As I see it, the situation is as follows: you are, and we are not. Or to be more precise, you aren’t, and we still are. It seems that the master-disciple relationship is really a kindness on your part to describe, in flattering terms, what is essentially our failure to hear what you have said – more often, more clearly, and more lovingly than any disciples in history could have possibly been blessed with. If, in some way, there is a problem with the process, that problem can only be ours – irrefutably, undeniably and totally ours. Osho, isn’t taking this responsibility unto ourselves, rather than projecting our expectations onto you, the very first step?
Responsibility is always the very first step of freedom. Throwing the responsibility on somebody else’s shoulders is throwing away the opportunity for freedom. You cannot divide the two, they are inseparably one.
It is true that the whole responsibility is of the disciple – the master is only a catalytic agent, an excuse. But to accept responsibility needs guts – everybody wants freedom, nobody wants responsibility. And the trouble is that they always go together. If you do not want responsibility, you will be enslaved in some way or other.

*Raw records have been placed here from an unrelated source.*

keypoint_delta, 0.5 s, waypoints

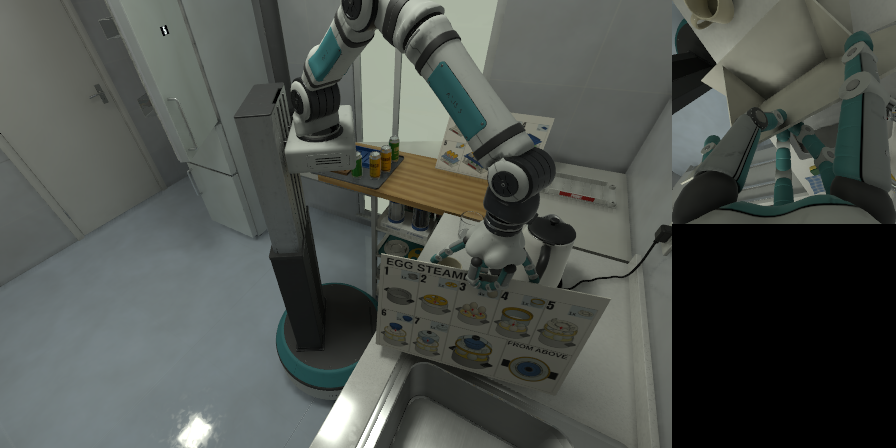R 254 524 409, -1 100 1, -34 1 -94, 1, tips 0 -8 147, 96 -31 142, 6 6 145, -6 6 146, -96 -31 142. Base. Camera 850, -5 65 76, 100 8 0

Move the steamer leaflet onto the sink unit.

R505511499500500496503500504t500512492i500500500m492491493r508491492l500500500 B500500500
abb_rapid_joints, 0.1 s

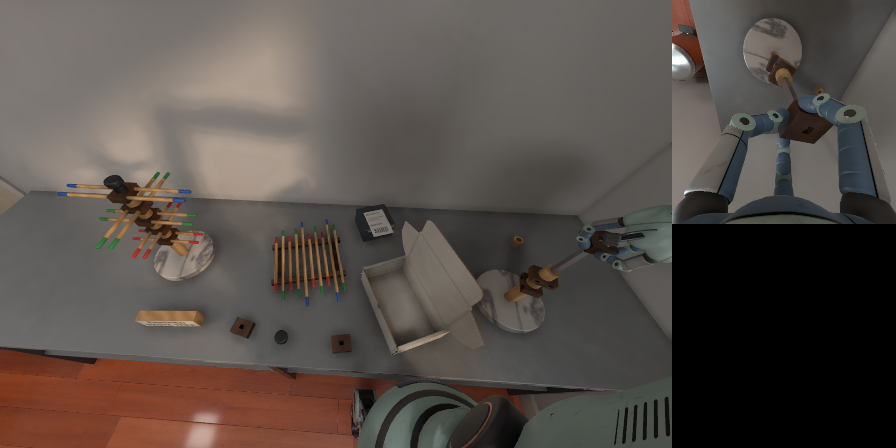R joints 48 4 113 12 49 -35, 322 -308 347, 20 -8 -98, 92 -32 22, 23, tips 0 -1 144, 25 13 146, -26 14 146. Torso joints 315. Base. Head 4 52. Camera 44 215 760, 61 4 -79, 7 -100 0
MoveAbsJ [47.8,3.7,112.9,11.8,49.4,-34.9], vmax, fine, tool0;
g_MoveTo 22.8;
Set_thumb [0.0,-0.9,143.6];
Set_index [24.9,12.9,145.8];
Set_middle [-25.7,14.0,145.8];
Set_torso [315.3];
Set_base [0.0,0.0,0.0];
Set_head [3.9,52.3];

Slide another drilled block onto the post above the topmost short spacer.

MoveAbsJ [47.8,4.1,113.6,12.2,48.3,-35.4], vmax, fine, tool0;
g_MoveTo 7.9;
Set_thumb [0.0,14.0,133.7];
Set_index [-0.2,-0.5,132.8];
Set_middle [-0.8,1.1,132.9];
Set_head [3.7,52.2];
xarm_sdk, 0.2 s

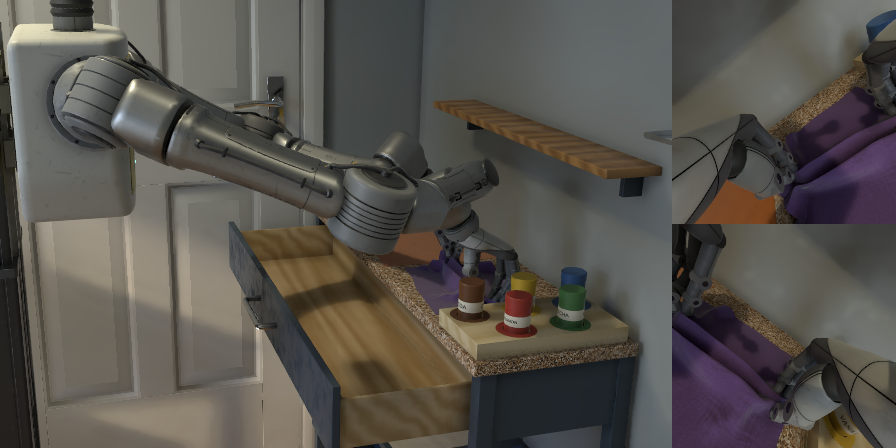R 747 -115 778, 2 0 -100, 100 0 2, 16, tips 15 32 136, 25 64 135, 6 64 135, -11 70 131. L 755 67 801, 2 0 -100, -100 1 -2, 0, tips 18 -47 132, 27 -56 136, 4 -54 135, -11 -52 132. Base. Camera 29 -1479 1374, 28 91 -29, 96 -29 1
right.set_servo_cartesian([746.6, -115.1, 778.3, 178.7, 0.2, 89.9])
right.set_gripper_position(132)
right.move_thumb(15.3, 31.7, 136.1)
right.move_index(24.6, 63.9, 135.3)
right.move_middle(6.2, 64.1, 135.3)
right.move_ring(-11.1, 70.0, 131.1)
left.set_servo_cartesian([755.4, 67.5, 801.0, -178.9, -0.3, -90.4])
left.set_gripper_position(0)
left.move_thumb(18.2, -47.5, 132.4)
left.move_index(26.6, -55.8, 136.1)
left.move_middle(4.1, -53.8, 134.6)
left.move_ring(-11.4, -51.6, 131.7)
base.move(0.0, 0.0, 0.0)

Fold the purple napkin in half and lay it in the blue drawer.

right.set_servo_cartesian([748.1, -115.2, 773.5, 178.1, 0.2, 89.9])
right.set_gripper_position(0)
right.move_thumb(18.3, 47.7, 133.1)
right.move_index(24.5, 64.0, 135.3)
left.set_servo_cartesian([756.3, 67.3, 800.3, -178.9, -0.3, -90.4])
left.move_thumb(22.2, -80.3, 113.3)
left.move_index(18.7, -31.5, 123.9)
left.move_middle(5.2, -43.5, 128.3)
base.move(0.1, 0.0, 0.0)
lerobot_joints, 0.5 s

The slavery can be spiritual – which is the worst kind of slavery possible. The political slavery, the economic slavery, are superficial; you can revolt against them very easily. But the spiritual slavery is so deep that even the idea of revolting against it does not arise, for the simple reason that this slavery is there because you have asked for it. Other slaveries are imposed on you; you can throw them away – they are against you. This slavery, the spiritual slavery, appears not to be against you but a tremendous consolation – a consolation that your responsibility has been taken over by somebody who knows; now you need not worry. But along with the responsibility, you have lost freedom also.
And every expectation is a bondage; it leads to frustration sooner or later. It is destined to turn into frustration – no expectation can be fulfilled because nobody is obliged to fulfill your expectations; he has his own expectations.

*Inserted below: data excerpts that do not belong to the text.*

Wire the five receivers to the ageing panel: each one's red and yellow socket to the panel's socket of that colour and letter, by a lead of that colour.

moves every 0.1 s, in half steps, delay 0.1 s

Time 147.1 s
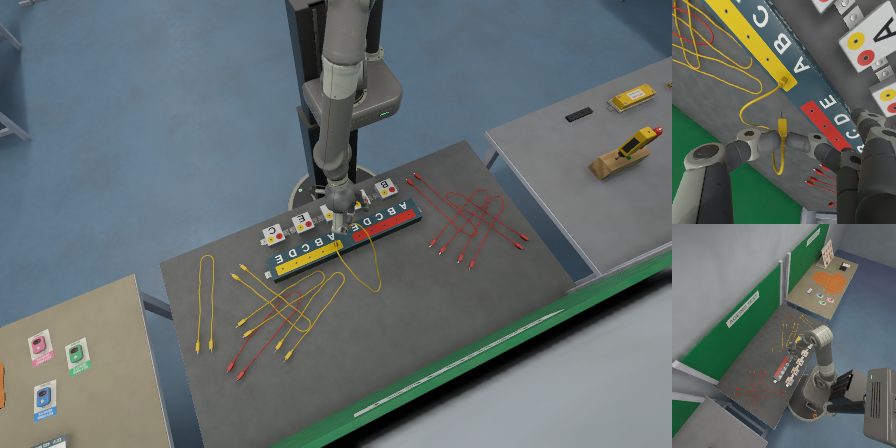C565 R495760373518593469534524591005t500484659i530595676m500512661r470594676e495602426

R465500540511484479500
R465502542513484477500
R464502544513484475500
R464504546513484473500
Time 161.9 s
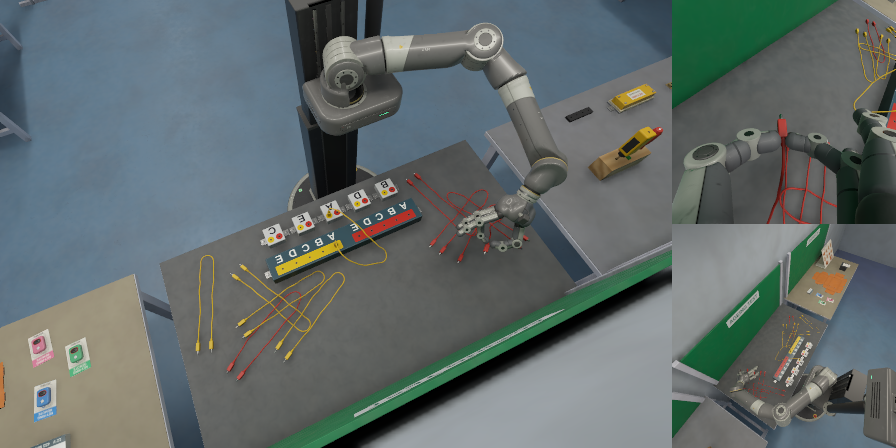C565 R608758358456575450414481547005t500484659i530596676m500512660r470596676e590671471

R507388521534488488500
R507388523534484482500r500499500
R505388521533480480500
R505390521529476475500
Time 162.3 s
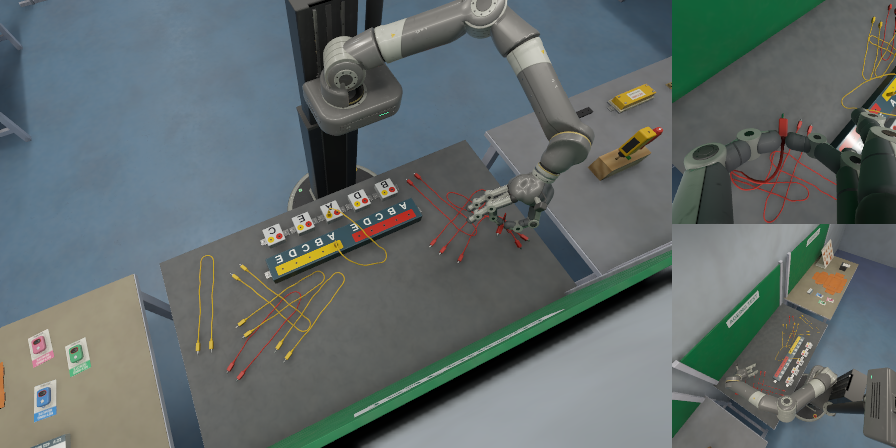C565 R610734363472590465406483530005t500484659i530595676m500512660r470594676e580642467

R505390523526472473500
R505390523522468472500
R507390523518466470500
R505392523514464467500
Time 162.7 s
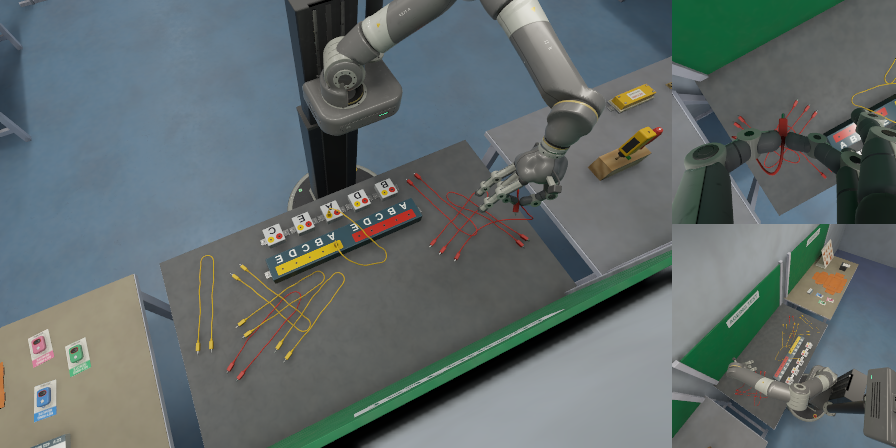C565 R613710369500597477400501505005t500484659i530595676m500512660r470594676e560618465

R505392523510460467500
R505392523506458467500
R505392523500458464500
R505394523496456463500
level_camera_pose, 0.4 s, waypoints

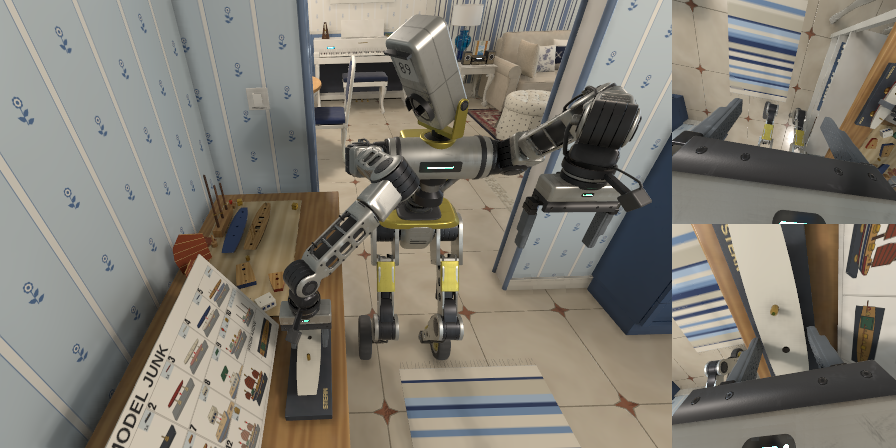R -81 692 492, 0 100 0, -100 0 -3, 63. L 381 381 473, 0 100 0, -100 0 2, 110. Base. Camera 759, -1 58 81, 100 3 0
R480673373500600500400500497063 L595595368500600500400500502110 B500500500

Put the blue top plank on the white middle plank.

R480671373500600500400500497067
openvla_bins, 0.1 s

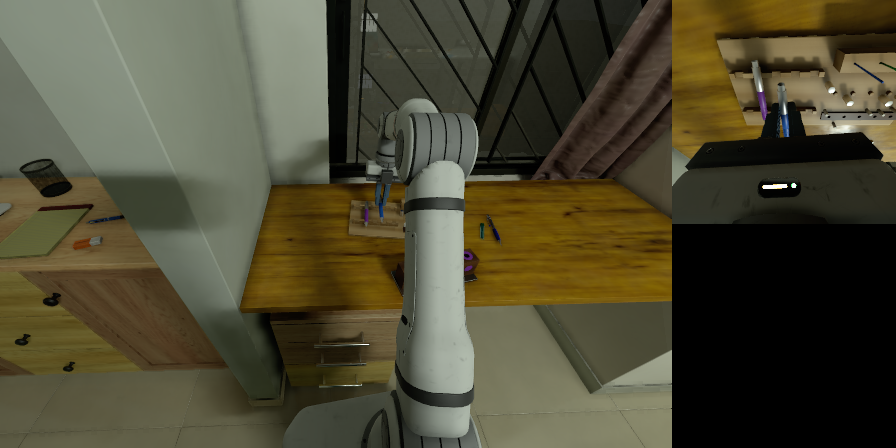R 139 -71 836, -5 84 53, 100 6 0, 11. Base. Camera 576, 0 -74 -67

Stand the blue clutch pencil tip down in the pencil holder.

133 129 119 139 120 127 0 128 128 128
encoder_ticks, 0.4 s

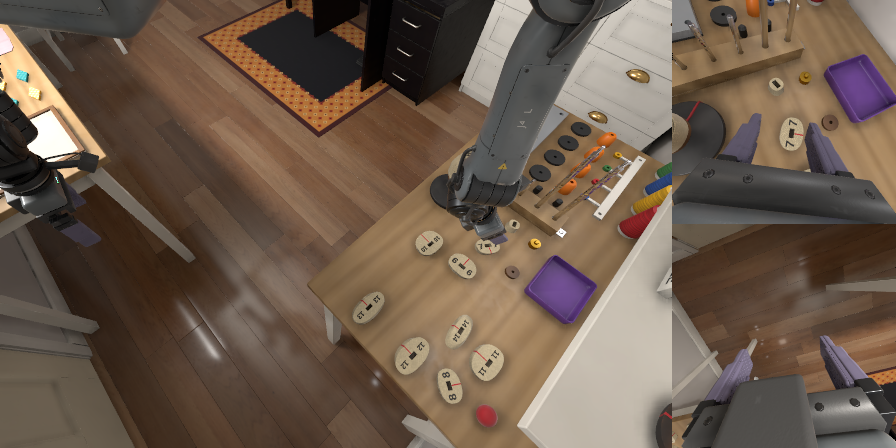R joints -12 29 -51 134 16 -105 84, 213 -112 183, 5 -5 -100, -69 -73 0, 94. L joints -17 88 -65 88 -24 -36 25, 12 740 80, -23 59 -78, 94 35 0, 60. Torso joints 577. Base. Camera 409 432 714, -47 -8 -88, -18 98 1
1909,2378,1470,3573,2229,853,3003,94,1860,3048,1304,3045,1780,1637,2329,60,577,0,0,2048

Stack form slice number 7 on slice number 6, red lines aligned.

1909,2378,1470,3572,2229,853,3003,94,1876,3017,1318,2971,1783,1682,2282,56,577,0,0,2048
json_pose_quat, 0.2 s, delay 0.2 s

The master-disciple relationship is not a relationship of expectations. Expectation is the poison that destroys all other relationships. Your love turns into hate the moment there is expectation. Friendship becomes enmity. Just the magic of expectation turns everything beautiful into ugliness.
But your whole life is full of expectations. Your mind knows nothing but to expect. Hence when you come to a master your mind brings its expectations, its habits, its old routine. And there are people who pretend to be masters. This has to be the criterion: If anybody is ready to fulfill your expectations he is not a master, he is simply exploiting you.
No master can say, “I am going to fulfill your expectations.” He can only say, “I am going to destroy all your expectations” – because unless your expectations are destroyed your old, rotten mind cannot be destroyed. Your old habits which are hindering the growth of your being cannot be removed.
The authentic master does not take any responsibility. It is a very strange thing; you would have thought otherwise, that the compassionate master must accept your expectations and try to fulfill them.